Moreover, NFTs attached to fashion items can tell us a lot more about the supply chain and how the materials were sourced to start with.
The sports industry suffers the same danger as the fashion industry. That is the selling of counterfeit tickets and sports goods around the globe.
Blockchain technology can also be used in the sports industry to help us verify the ownership proof of sports goods and tickets, and NFTs attached to sports goods can help us identify fake and original items. Since NFTs and immutable, they can easily prevent the sale of fake sports goods.
Differences Between NFTs, Cryptocurrency and Fiat Currency
The whole concept of NFTs depends on their non-fungible nature to make and keep them valuable.
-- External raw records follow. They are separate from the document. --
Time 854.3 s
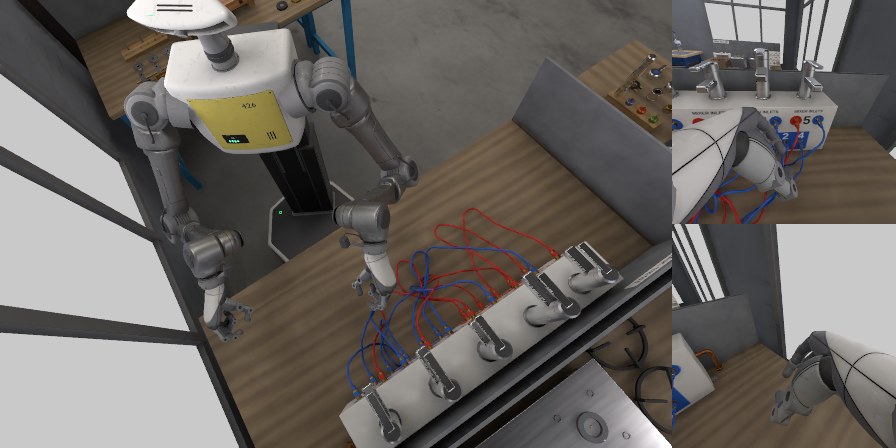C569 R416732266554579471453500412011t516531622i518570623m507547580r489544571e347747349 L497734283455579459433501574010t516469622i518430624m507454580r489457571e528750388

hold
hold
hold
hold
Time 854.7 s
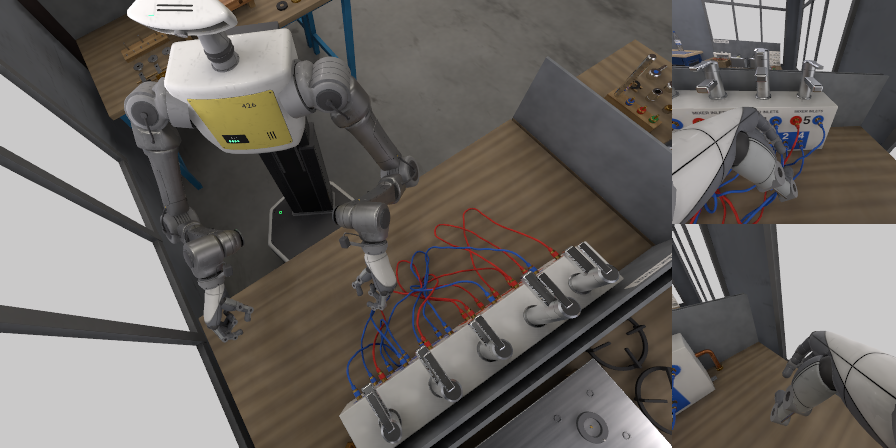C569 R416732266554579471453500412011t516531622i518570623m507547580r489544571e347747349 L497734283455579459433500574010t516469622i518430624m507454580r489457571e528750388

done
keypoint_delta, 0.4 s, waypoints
This makes NFTs completely different from cryptocurrencies. So, NFTs and cryptocurrencies are two completely different things. Each NFT has its unique attributes, which make it unique and scarce and different from every other NFT in existence. This is why an NFT can’t be interchanged with another NFT or even any cryptocurrency.
Cryptocurrency, on the other hand, is fungible, at least most of it is. A good example of a fungible cryptocurrency is Bitcoin. Let’s say one person has 1 BTC, and he exchanges it with another 1 BTC from another person. In this case, nothing will change. Both you and the other person would be left with the same amount of Bitcoin in your wallet.
Fiat currencies are fungible. For example, currencies like USD and EUR are fungible. As we’ve already given a relevant example above, one USD bill is interchangeable with any other USD bill.
In this case, the serial number and other characteristics of the bill won’t be taken into consideration, and one USD bill reflects the same value no matter who possesses it. However, a unique one USD bill (associated with a unique serial number or a bill with a rate defect) won’t be fungible, as it’ll hold its unique value.
Any physical collectible item which holds unique value will also be considered non-fungible. That’s because one collectible item can’t be replaced and exchanged with any other collectible because of its unique attributes.
Since NFT technology is publicly accessible, anyone can use it to tokenize their work or art and sell it online. However, NFTs have exploded in popularity lately, and some have even sold for millions of dollars.
Large-scale art-creating companies like Grimes have successfully experimented with NFTs and have sold their artwork for millions of dollars. Following this trend, many other things are being tokenized, and NFTs and selling like hotcakes.
NFTs, just like any other asset, have their advantages and drawbacks. Let’s cover some of the pros and cons of NFTs.
Benefits of Non-Fungible Tokens
Since NFTs have no barrier to entry, they are providing more people with a platform to help them enter the world of blockchain and cryptocurrency.
NFTs, when attached to physical or digital assets, can simplify the trading process of those collectibles. NFTs can be easily traded without any fears of duplication or fraud.
Some NFT platforms can be used to monetize digital creation platforms. So, monetizing your work has become easier than ever with the advent of NFTs.
Since NFTs are immutable and transparent because of being on the blockchain, they can be used to verify the authenticity of different assets. This makes NFTs even more valuable.
Drawbacks of Non-Fungible Tokens
Creating new platforms on top of NFTs can be a very lengthy and complex process. Just like cryptocurrency, NFT trade can get you into losses as well. For example, if you buy an NFT and hold to it in hopes of selling it for a higher amount, you’ll incur a loss if the market shrinks.
The NFT marketplace is still relatively newer as compared to the crypto market. That’s why there still are some liquidity issues, and you might not be able to utilize your NFTs and even sell them if you need your money urgently.
We can conclude that the concept of NFTs is still relatively new, and even though the market is still relatively new, NFTs hold a lot of potential in them.